Alluring as this sounds, I found that for today’s Greek vintners, the goal is to apply modern techniques yielding more delicacy and less anesthesia.

I got a hint of the quality of new Greek wines at Cucina Povera, a casual Athens restaurant popular for its internationally savvy wine list, locavore comfort food and attentive service The owner/sommelier, Yiannis Kaimenakis, prepared me a spectacularly stimulating series of wine-food pairings, including an exquisitely dynamic, textured and aromatic Macedonian moschofilero with crusted wild greens; a spicy, tannic but balanced xinomavro from Naoussa with mushroom ravioli; and a fascinating, intensely sweet, red mandelaria with bitter chocolate profiteroles.
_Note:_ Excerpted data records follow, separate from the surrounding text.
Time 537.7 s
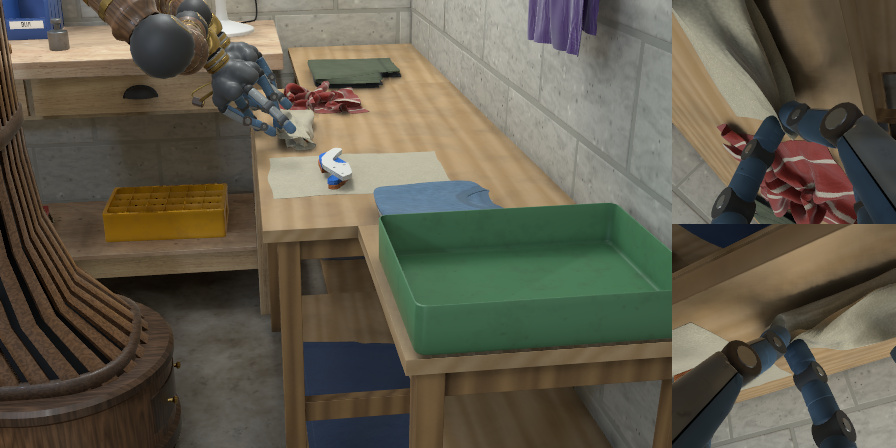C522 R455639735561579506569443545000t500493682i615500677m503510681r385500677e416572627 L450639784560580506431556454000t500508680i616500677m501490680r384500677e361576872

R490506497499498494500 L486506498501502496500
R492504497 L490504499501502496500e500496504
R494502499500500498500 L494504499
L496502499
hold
Flying on to the volcanic Greek island of Santorini, I saw the Greek wine revolution being played out as growers adapt vines with a history from the 16th century B.C. (400 years before the Trojan War). With an average of only 250 millimeters of rain per year, persistent winds and intense sunshine, Santorini’s acidic, phenolic white grape, assyrtiko, struggles to survive, pruned in a unique basket shape, rooted in deep volcanic soils and watered almost entirely by fog.

Traditionally, Santorini’s wines have been heavily oxidized and highly alcoholic. But in 1989, Boutari, Greece’s most prominent wine company, saw potential for a radically new style of assyrtiko. By picking the vines three weeks earlier than usual, Boutari (and others who followed suit) have made intricately textured, delightfully aromatic and refreshingly bone-dry wines. Boutari’s French-trained oenologist, Ioanna Vamakouri, told me that Santorini’s old-time growers had difficulty understanding why Boutari would sacrifice alcohol content and reduce yield to make these more delicate wines until they realized that, by marketing the modern style of assyrtiko internationally, Boutari could pay them twice what they earned just two years ago.

As much as Boutari wants to add organic protocols to its new vines, the cost is not yet supported by the marketplace. Competition with developers for the island’s land and a local workforce that would rather serve in restaurants than tend grapevines adds extra pressure to the Greek wine paradigm.

Sound familiar?

 

Ms. Hargrave was a founder of the Long Island wine industry in 1973. She is currently a freelance writer and consultant.